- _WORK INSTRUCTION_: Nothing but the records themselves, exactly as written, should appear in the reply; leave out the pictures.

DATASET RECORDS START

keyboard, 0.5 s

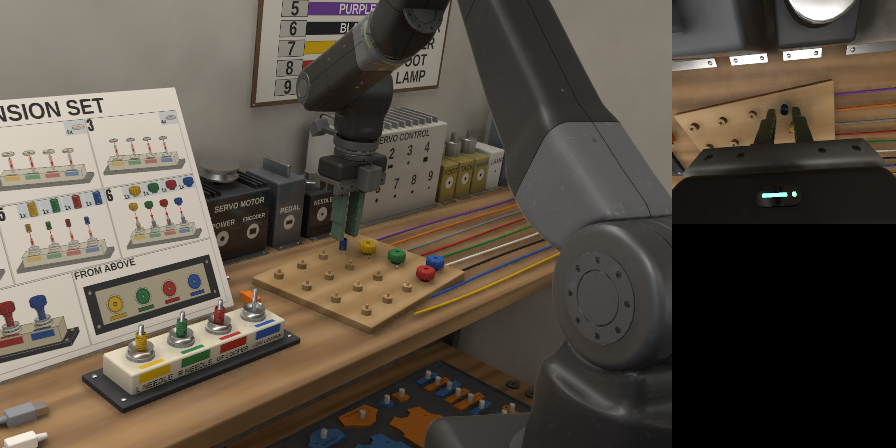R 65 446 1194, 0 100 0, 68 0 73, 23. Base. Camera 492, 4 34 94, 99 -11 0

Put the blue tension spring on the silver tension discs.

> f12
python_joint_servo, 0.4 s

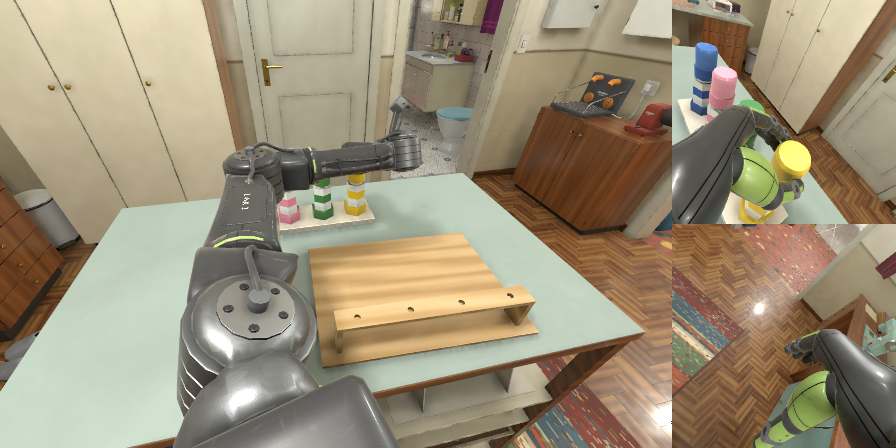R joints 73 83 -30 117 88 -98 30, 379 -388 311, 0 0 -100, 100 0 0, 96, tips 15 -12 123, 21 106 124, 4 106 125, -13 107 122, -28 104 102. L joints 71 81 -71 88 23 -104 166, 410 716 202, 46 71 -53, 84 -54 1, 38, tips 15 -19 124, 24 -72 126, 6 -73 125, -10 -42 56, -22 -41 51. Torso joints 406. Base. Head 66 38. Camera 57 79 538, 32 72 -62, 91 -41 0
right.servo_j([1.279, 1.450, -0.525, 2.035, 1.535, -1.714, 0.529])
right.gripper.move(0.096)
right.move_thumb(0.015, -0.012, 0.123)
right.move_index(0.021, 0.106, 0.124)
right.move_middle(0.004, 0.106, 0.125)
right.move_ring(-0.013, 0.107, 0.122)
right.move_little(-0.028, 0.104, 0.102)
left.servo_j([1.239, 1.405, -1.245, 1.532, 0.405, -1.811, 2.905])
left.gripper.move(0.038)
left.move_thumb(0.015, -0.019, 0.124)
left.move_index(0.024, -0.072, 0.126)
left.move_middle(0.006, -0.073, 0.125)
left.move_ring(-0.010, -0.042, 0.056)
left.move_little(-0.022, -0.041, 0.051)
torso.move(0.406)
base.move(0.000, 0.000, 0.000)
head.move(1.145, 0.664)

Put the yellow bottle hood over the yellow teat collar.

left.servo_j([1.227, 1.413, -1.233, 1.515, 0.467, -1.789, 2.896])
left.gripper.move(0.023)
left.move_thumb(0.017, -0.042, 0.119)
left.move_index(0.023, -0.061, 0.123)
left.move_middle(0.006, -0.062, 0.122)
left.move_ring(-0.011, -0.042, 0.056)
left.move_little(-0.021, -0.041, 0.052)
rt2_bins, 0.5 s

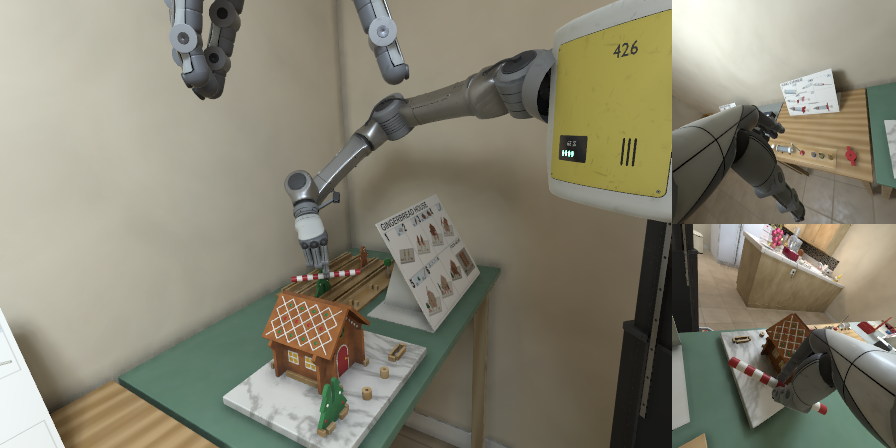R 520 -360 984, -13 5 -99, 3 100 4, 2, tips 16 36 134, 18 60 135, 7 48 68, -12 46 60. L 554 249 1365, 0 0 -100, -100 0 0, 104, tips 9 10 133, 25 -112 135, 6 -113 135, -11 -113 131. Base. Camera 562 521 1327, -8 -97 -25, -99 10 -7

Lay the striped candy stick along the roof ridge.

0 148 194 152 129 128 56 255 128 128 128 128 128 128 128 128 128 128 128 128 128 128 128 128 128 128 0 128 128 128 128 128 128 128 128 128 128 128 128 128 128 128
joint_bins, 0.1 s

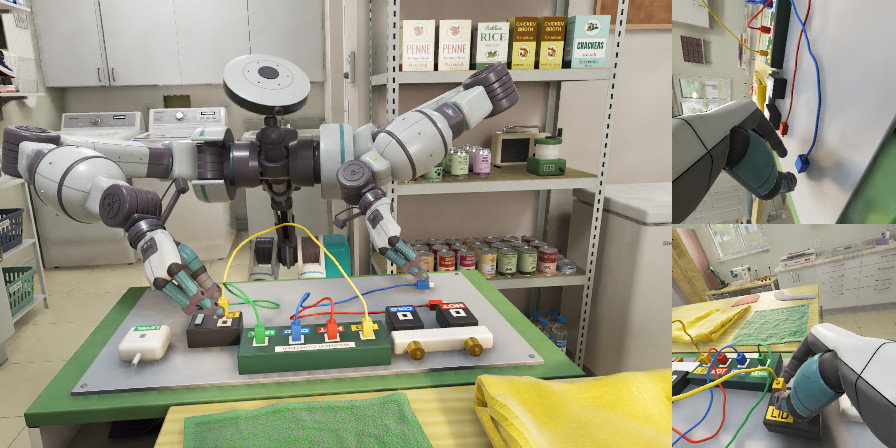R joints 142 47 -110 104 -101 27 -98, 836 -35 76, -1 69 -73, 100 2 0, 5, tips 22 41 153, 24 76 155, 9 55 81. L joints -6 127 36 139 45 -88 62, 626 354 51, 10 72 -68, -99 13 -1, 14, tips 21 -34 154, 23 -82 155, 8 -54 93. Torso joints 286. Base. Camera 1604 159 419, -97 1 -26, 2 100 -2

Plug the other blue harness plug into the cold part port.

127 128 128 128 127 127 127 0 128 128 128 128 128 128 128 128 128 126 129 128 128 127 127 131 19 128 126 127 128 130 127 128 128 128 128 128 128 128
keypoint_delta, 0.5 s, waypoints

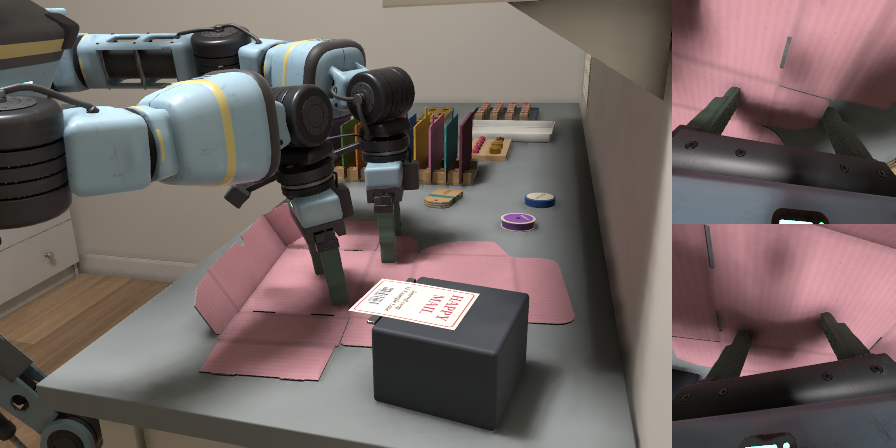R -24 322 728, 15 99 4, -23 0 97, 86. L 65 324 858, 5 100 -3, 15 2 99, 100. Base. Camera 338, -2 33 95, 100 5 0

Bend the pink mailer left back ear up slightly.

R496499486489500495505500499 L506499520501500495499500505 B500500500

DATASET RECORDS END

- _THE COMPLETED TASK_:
keyboard, 0.5 s

R 65 446 1194, 0 100 0, 68 0 73, 23. Base. Camera 492, 4 34 94, 99 -11 0

Put the blue tension spring on the silver tension discs.

> f12
python_joint_servo, 0.4 s

R joints 73 83 -30 117 88 -98 30, 379 -388 311, 0 0 -100, 100 0 0, 96, tips 15 -12 123, 21 106 124, 4 106 125, -13 107 122, -28 104 102. L joints 71 81 -71 88 23 -104 166, 410 716 202, 46 71 -53, 84 -54 1, 38, tips 15 -19 124, 24 -72 126, 6 -73 125, -10 -42 56, -22 -41 51. Torso joints 406. Base. Head 66 38. Camera 57 79 538, 32 72 -62, 91 -41 0
right.servo_j([1.279, 1.450, -0.525, 2.035, 1.535, -1.714, 0.529])
right.gripper.move(0.096)
right.move_thumb(0.015, -0.012, 0.123)
right.move_index(0.021, 0.106, 0.124)
right.move_middle(0.004, 0.106, 0.125)
right.move_ring(-0.013, 0.107, 0.122)
right.move_little(-0.028, 0.104, 0.102)
left.servo_j([1.239, 1.405, -1.245, 1.532, 0.405, -1.811, 2.905])
left.gripper.move(0.038)
left.move_thumb(0.015, -0.019, 0.124)
left.move_index(0.024, -0.072, 0.126)
left.move_middle(0.006, -0.073, 0.125)
left.move_ring(-0.010, -0.042, 0.056)
left.move_little(-0.022, -0.041, 0.051)
torso.move(0.406)
base.move(0.000, 0.000, 0.000)
head.move(1.145, 0.664)

Put the yellow bottle hood over the yellow teat collar.

left.servo_j([1.227, 1.413, -1.233, 1.515, 0.467, -1.789, 2.896])
left.gripper.move(0.023)
left.move_thumb(0.017, -0.042, 0.119)
left.move_index(0.023, -0.061, 0.123)
left.move_middle(0.006, -0.062, 0.122)
left.move_ring(-0.011, -0.042, 0.056)
left.move_little(-0.021, -0.041, 0.052)
rt2_bins, 0.5 s

R 520 -360 984, -13 5 -99, 3 100 4, 2, tips 16 36 134, 18 60 135, 7 48 68, -12 46 60. L 554 249 1365, 0 0 -100, -100 0 0, 104, tips 9 10 133, 25 -112 135, 6 -113 135, -11 -113 131. Base. Camera 562 521 1327, -8 -97 -25, -99 10 -7

Lay the striped candy stick along the roof ridge.

0 148 194 152 129 128 56 255 128 128 128 128 128 128 128 128 128 128 128 128 128 128 128 128 128 128 0 128 128 128 128 128 128 128 128 128 128 128 128 128 128 128
joint_bins, 0.1 s

R joints 142 47 -110 104 -101 27 -98, 836 -35 76, -1 69 -73, 100 2 0, 5, tips 22 41 153, 24 76 155, 9 55 81. L joints -6 127 36 139 45 -88 62, 626 354 51, 10 72 -68, -99 13 -1, 14, tips 21 -34 154, 23 -82 155, 8 -54 93. Torso joints 286. Base. Camera 1604 159 419, -97 1 -26, 2 100 -2

Plug the other blue harness plug into the cold part port.

127 128 128 128 127 127 127 0 128 128 128 128 128 128 128 128 128 126 129 128 128 127 127 131 19 128 126 127 128 130 127 128 128 128 128 128 128 128
keypoint_delta, 0.5 s, waypoints

R -24 322 728, 15 99 4, -23 0 97, 86. L 65 324 858, 5 100 -3, 15 2 99, 100. Base. Camera 338, -2 33 95, 100 5 0

Bend the pink mailer left back ear up slightly.

R496499486489500495505500499 L506499520501500495499500505 B500500500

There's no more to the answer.